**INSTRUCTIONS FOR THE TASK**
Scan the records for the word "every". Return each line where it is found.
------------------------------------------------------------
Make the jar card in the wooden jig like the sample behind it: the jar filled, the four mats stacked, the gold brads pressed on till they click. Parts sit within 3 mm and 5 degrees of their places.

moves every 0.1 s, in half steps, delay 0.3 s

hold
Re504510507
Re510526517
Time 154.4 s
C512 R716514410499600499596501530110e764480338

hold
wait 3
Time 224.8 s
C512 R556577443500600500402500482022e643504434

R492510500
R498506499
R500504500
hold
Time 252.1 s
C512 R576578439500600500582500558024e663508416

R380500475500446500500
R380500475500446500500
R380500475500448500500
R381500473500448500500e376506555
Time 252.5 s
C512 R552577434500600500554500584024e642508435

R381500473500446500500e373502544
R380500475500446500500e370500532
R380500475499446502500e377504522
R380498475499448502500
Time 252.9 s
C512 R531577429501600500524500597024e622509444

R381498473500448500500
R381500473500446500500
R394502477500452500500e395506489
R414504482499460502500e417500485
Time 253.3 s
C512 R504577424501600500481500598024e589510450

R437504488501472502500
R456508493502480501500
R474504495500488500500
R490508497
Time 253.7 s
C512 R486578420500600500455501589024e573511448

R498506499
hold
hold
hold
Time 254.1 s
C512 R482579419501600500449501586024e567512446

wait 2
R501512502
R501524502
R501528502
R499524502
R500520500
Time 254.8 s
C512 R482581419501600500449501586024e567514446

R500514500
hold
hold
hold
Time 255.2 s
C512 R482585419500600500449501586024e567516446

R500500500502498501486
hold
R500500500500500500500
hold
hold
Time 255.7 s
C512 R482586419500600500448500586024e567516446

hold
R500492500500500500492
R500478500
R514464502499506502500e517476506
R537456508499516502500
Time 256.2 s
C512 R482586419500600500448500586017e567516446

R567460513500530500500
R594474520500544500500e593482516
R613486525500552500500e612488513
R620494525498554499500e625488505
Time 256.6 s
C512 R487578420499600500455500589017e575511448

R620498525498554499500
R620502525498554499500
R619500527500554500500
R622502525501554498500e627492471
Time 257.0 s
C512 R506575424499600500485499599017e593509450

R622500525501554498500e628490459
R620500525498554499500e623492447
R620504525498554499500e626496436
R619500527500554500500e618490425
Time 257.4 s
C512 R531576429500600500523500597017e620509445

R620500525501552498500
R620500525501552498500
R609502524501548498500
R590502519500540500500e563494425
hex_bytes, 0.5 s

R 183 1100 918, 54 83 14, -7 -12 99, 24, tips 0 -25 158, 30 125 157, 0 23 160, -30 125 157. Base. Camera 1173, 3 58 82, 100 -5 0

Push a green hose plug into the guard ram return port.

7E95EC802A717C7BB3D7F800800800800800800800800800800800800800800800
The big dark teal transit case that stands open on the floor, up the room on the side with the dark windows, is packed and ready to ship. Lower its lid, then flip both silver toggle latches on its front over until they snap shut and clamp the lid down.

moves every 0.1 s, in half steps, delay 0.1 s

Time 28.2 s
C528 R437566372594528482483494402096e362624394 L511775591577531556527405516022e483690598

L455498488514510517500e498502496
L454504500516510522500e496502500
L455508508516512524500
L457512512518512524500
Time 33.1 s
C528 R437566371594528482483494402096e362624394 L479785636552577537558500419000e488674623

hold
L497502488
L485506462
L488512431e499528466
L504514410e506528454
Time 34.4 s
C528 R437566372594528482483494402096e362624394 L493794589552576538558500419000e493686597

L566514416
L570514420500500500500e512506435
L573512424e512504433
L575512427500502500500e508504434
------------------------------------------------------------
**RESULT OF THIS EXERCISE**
moves every 0.1 s, in half steps, delay 0.3 s
moves every 0.1 s, in half steps, delay 0.1 s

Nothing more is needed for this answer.